[openssh] - Merging selabel patch with the upstream version. (#632914)
Jan F. Chadima
jfch2222 at fedoraproject.org
Mon Sep 13 09:38:50 UTC 2010
commit 84d568abccd3606b312b5ce5b0ad6ca911cd8284
Author: Jan F <jfch at hagar.bobr>
Date: Mon Sep 13 11:38:26 2010 +0200
- Merging selabel patch with the upstream version. (#632914)
openssh-5.6p1-selabel.patch | 85 +++++++++++++++++++++++++++++++++++--------
openssh.spec | 5 ++-
2 files changed, 73 insertions(+), 17 deletions(-)
---
diff --git a/openssh-5.6p1-selabel.patch b/openssh-5.6p1-selabel.patch
index 1cdc7d5..ff5d1f3 100644
--- a/openssh-5.6p1-selabel.patch
+++ b/openssh-5.6p1-selabel.patch
@@ -1,6 +1,44 @@
+diff -up openssh-5.6p1/configure.ac.selabel openssh-5.6p1/configure.ac
+--- openssh-5.6p1/configure.ac.selabel 2010-09-13 11:20:47.000000000 +0200
++++ openssh-5.6p1/configure.ac 2010-09-13 11:20:50.000000000 +0200
+@@ -700,7 +700,6 @@ mips-sony-bsd|mips-sony-newsos4)

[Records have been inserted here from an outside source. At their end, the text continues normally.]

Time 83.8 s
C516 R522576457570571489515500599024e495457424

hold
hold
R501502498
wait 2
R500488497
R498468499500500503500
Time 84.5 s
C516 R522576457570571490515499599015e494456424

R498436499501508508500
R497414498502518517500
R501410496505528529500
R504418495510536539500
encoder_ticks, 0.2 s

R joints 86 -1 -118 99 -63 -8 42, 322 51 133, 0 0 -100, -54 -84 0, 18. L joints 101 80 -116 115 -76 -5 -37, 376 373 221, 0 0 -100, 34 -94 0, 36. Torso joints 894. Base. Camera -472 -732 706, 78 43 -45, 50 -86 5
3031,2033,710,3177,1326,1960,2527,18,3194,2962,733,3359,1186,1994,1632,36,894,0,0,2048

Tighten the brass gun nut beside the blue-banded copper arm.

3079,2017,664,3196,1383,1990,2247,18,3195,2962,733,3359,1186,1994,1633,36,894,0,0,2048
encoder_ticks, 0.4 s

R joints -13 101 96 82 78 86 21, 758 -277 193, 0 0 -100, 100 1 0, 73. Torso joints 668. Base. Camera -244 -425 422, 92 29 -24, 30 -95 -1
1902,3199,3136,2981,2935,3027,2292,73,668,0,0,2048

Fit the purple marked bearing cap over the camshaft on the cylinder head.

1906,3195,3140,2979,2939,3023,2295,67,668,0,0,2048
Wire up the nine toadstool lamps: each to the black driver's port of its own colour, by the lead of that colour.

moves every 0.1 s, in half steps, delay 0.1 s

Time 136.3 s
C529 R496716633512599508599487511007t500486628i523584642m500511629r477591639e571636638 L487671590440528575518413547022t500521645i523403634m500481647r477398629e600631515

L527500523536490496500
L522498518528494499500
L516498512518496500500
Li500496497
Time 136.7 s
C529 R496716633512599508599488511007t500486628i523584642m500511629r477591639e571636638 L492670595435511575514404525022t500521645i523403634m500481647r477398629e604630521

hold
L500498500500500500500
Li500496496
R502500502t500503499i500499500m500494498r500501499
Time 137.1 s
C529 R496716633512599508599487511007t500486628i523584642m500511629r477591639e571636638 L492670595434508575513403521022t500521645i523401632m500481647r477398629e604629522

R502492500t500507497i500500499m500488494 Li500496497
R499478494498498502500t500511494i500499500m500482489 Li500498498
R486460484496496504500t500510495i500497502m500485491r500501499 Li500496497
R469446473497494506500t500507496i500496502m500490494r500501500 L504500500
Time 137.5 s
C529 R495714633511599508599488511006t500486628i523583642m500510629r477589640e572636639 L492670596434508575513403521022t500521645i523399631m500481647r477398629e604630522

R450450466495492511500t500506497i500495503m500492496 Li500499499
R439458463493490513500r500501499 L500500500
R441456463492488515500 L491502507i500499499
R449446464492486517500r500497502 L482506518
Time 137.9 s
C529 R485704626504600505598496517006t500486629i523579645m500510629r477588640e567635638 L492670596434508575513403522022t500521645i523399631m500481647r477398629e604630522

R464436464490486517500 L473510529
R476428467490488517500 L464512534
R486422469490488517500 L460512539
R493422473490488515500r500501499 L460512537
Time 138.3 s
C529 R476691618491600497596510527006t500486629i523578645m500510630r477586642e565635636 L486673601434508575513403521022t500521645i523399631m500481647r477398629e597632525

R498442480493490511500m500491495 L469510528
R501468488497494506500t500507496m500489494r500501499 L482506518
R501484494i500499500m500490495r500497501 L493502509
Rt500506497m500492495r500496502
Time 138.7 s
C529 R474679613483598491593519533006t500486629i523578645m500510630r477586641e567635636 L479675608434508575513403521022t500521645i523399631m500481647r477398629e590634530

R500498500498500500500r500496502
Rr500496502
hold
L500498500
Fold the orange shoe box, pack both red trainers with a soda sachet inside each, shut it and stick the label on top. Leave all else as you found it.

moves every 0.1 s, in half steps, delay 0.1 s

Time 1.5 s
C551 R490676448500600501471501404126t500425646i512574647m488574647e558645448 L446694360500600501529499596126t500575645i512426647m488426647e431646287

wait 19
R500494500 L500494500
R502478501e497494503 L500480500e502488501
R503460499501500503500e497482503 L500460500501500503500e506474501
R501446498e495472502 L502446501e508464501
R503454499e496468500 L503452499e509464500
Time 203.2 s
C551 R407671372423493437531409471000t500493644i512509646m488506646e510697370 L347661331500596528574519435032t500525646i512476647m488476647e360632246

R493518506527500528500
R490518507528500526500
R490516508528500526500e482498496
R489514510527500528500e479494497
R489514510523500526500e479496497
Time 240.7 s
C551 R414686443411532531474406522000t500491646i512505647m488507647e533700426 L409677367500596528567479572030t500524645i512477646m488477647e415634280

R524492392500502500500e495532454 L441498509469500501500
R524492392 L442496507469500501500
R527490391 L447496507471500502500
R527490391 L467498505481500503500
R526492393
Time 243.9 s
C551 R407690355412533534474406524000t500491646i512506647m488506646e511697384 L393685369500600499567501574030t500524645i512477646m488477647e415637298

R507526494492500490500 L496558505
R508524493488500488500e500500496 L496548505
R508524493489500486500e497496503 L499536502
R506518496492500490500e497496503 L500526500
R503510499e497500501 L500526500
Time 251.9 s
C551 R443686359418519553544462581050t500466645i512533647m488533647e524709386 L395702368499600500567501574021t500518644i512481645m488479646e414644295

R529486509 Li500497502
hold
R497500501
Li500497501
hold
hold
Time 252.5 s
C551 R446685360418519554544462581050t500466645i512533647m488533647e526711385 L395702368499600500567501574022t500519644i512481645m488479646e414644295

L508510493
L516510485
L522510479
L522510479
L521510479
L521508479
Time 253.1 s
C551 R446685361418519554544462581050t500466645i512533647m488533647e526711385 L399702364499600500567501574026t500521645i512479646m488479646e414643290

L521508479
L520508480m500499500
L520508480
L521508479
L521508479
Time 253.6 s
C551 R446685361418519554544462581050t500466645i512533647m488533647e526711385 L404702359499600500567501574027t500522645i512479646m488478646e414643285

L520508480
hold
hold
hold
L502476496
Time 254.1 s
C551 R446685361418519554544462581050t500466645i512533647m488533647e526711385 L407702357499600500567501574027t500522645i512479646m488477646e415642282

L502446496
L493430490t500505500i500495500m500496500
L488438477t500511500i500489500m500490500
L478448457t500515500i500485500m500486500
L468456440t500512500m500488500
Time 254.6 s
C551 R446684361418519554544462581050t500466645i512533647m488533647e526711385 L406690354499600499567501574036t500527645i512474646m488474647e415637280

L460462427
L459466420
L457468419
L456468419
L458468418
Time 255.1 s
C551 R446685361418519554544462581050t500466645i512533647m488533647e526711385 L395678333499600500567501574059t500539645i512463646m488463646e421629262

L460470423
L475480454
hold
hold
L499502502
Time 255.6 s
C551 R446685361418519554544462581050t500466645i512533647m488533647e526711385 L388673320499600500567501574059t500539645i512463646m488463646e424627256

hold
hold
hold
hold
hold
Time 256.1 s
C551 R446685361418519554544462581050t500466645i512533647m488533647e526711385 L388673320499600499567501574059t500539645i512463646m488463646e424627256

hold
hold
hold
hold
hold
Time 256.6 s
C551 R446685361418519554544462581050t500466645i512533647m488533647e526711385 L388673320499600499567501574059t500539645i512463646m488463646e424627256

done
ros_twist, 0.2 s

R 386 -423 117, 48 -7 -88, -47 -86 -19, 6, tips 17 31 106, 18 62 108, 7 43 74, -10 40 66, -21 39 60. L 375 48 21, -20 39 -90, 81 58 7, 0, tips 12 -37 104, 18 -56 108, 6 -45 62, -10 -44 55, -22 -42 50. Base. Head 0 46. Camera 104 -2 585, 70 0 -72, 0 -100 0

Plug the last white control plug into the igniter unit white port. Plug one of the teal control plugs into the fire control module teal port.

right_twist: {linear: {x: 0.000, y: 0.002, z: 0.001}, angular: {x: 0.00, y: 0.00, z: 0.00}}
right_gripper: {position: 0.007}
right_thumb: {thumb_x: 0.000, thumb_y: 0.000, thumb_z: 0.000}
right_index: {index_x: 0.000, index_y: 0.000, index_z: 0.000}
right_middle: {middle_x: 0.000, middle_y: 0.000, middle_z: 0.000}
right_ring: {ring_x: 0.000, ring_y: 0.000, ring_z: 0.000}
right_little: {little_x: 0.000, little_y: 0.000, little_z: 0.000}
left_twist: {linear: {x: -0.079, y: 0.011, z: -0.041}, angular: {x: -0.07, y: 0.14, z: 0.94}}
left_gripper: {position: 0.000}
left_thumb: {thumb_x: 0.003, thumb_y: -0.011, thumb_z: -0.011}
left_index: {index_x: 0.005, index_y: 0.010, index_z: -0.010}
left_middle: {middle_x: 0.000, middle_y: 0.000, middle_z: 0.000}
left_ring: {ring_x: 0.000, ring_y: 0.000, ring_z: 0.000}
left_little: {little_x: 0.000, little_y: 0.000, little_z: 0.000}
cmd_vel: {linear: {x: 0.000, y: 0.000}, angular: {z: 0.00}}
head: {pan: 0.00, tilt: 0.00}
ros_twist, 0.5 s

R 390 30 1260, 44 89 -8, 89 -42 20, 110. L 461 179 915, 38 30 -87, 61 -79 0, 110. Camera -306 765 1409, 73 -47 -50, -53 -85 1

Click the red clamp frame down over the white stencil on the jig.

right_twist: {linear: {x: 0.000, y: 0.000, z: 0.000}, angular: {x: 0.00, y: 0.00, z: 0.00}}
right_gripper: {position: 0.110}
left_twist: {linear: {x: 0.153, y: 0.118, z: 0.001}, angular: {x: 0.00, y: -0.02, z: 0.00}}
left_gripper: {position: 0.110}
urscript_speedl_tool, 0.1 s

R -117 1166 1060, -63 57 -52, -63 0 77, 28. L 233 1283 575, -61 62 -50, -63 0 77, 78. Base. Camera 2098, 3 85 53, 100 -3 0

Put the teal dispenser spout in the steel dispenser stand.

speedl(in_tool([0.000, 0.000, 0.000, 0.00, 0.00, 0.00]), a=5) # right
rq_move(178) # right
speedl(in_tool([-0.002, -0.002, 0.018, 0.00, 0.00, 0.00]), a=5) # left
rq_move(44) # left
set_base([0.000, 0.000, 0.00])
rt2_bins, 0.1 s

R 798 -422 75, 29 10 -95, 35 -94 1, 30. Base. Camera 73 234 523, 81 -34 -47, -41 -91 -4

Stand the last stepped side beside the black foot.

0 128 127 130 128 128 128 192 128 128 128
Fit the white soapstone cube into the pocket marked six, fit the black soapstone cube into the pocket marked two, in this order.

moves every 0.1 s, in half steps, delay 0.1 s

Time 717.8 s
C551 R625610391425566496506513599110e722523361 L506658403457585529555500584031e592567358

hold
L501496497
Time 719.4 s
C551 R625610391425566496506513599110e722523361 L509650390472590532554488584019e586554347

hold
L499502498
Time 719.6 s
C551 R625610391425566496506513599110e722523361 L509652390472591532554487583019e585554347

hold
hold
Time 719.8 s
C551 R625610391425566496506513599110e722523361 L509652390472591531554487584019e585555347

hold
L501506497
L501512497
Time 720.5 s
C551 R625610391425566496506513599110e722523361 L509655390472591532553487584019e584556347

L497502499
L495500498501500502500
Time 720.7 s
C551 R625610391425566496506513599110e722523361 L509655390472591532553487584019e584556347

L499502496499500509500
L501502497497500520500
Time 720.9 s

+ [ AC_DEFINE(USE_SOLARIS_PROCESS_CONTRACTS, 1,
+ [Define if you have Solaris process contracts])
+ SSHDLIBS="$SSHDLIBS -lcontract"
+- AC_SUBST(SSHDLIBS)
+ SPC_MSG="yes" ], )
+ ],
+ )
+@@ -3500,6 +3499,7 @@ AC_ARG_WITH(selinux,
+ ],
+ AC_MSG_ERROR(SELinux support requires libselinux library))
+ SSHDLIBS="$SSHDLIBS $LIBSELINUX"
++ SSHLIBS="$SSHLIBS $LIBSELINUX"
+ LIBS="$LIBS $LIBSELINUX"
+ AC_CHECK_FUNCS(getseuserbyname get_default_context_with_level)
+ AC_CHECK_FUNCS(setkeycreatecon)
+@@ -4269,6 +4269,8 @@ else
+ fi
+ AC_CHECK_DECL(BROKEN_GETADDRINFO, TEST_SSH_IPV6=no)
+ AC_SUBST(TEST_SSH_IPV6, $TEST_SSH_IPV6)
++AC_SUBST(SSHLIBS)
++AC_SUBST(SSHDLIBS)
+
+ AC_EXEEXT
+ AC_CONFIG_FILES([Makefile buildpkg.sh opensshd.init openssh.xml \
+@@ -4345,6 +4347,9 @@ echo " Libraries: ${LIBS}"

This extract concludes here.